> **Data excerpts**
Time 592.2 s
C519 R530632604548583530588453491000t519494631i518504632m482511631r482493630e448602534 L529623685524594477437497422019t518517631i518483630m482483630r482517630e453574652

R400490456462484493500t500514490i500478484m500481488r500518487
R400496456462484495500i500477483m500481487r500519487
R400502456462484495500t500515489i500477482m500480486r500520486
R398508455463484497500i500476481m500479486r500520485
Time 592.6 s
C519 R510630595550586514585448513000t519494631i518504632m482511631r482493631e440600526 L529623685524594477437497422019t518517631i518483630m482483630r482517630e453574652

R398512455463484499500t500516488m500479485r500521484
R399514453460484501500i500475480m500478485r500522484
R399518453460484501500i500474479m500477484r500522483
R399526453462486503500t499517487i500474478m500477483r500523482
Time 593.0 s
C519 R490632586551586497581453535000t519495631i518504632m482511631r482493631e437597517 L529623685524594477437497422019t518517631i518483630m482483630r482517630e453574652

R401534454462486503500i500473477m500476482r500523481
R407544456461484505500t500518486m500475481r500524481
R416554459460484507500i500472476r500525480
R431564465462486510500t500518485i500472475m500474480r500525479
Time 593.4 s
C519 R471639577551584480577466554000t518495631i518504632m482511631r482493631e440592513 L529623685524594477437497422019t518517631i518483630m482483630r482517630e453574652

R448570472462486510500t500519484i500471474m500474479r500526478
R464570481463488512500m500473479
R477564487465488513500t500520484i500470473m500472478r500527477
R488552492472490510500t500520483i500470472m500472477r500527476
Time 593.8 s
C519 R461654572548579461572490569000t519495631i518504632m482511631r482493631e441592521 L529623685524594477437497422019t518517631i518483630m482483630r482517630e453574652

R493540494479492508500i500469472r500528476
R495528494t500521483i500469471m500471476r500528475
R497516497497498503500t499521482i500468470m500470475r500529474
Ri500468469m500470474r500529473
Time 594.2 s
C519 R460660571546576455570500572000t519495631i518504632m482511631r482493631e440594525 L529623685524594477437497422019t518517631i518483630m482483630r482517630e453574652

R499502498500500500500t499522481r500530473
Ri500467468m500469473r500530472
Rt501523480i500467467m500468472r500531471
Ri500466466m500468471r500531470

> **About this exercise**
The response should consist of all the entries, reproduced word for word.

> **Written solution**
Time 592.2 s
C519 R530632604548583530588453491000t519494631i518504632m482511631r482493630e448602534 L529623685524594477437497422019t518517631i518483630m482483630r482517630e453574652

R400490456462484493500t500514490i500478484m500481488r500518487
R400496456462484495500i500477483m500481487r500519487
R400502456462484495500t500515489i500477482m500480486r500520486
R398508455463484497500i500476481m500479486r500520485
Time 592.6 s
C519 R510630595550586514585448513000t519494631i518504632m482511631r482493631e440600526 L529623685524594477437497422019t518517631i518483630m482483630r482517630e453574652

R398512455463484499500t500516488m500479485r500521484
R399514453460484501500i500475480m500478485r500522484
R399518453460484501500i500474479m500477484r500522483
R399526453462486503500t499517487i500474478m500477483r500523482
Time 593.0 s
C519 R490632586551586497581453535000t519495631i518504632m482511631r482493631e437597517 L529623685524594477437497422019t518517631i518483630m482483630r482517630e453574652

R401534454462486503500i500473477m500476482r500523481
R407544456461484505500t500518486m500475481r500524481
R416554459460484507500i500472476r500525480
R431564465462486510500t500518485i500472475m500474480r500525479
Time 593.4 s
C519 R471639577551584480577466554000t518495631i518504632m482511631r482493631e440592513 L529623685524594477437497422019t518517631i518483630m482483630r482517630e453574652

R448570472462486510500t500519484i500471474m500474479r500526478
R464570481463488512500m500473479
R477564487465488513500t500520484i500470473m500472478r500527477
R488552492472490510500t500520483i500470472m500472477r500527476
Time 593.8 s
C519 R461654572548579461572490569000t519495631i518504632m482511631r482493631e441592521 L529623685524594477437497422019t518517631i518483630m482483630r482517630e453574652

R493540494479492508500i500469472r500528476
R495528494t500521483i500469471m500471476r500528475
R497516497497498503500t499521482i500468470m500470475r500529474
Ri500468469m500470474r500529473
Time 594.2 s
C519 R460660571546576455570500572000t519495631i518504632m482511631r482493631e440594525 L529623685524594477437497422019t518517631i518483630m482483630r482517630e453574652

R499502498500500500500t499522481r500530473
Ri500467468m500469473r500530472
Rt501523480i500467467m500468472r500531471
Ri500466466m500468471r500531470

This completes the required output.